I would like to think I have developed a bit more patience throughout the years, but I still have a long way to go. In terms of writing, I have been rather impatient lately—okay, more like forever! I want my novel edited and polished now. I want to complete a few short stories that have been buried in my files today. And I want to start sending more things out to agents and publishers now, now, now!
There is a fear inside of me that nags, “If you don’t send it soon, you’re going to miss the wave.” I write YA fiction like many other writers, and now it seems like YA is still hot, but by time I finish making my manuscript as “perfect” as it can be, then write the queries, the synopses, etc, etc … maybe I’ll be something like eighty years old and an agent will say, “You missed it, kid. YA was so early 21st century.” Alright, a bit of an exaggeration, but do you know what I’m saying?
In addition, I get impatient with myself. Being the mother of two very young children, sometimes finding the time (and energy) to write even two hours a day is quite a feat. For example, I set out weekdays to write for 2 hours a day while the kids are napping/resting, but by the time they are settled down, the house gets so quiet. It makes me so zonked that sometimes I say, “to heck with writing today!”

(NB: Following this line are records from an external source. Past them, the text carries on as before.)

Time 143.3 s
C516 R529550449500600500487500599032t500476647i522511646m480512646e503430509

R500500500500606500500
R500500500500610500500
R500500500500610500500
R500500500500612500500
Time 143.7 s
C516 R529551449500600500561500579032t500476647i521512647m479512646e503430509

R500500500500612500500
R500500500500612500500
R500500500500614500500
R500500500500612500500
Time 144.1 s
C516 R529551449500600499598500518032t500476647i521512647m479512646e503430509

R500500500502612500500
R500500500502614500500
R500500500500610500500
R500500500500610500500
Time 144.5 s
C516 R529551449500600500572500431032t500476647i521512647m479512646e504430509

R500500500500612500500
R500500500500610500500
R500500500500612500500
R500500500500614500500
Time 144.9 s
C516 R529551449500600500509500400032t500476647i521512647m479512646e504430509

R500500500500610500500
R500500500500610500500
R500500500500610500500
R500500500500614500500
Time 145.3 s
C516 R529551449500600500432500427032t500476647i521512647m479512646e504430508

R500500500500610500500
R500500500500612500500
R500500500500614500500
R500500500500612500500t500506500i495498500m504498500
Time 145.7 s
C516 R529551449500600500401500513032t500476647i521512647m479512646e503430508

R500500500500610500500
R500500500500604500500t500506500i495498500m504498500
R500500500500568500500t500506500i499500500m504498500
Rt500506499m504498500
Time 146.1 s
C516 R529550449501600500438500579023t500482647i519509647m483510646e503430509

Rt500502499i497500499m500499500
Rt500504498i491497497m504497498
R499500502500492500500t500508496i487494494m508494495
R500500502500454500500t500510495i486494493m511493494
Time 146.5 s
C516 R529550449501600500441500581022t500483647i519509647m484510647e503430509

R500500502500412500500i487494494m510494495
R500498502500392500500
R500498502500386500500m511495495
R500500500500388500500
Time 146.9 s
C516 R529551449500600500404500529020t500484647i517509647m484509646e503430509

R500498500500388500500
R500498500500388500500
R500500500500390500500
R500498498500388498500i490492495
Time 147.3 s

So I guess I’m confronting my impatience with respect to writing. I’ve realize that I cannot be so hard on myself when I have other responsibilities (important ones at that with children)! And personally, I would rather write one good book that I really did the best I could on, than plow through several that are not my best work, especially when I don’t have any set deadlines from a publisher (yet ;) This can only be achieved by patience.
Do you struggle with impatience at times?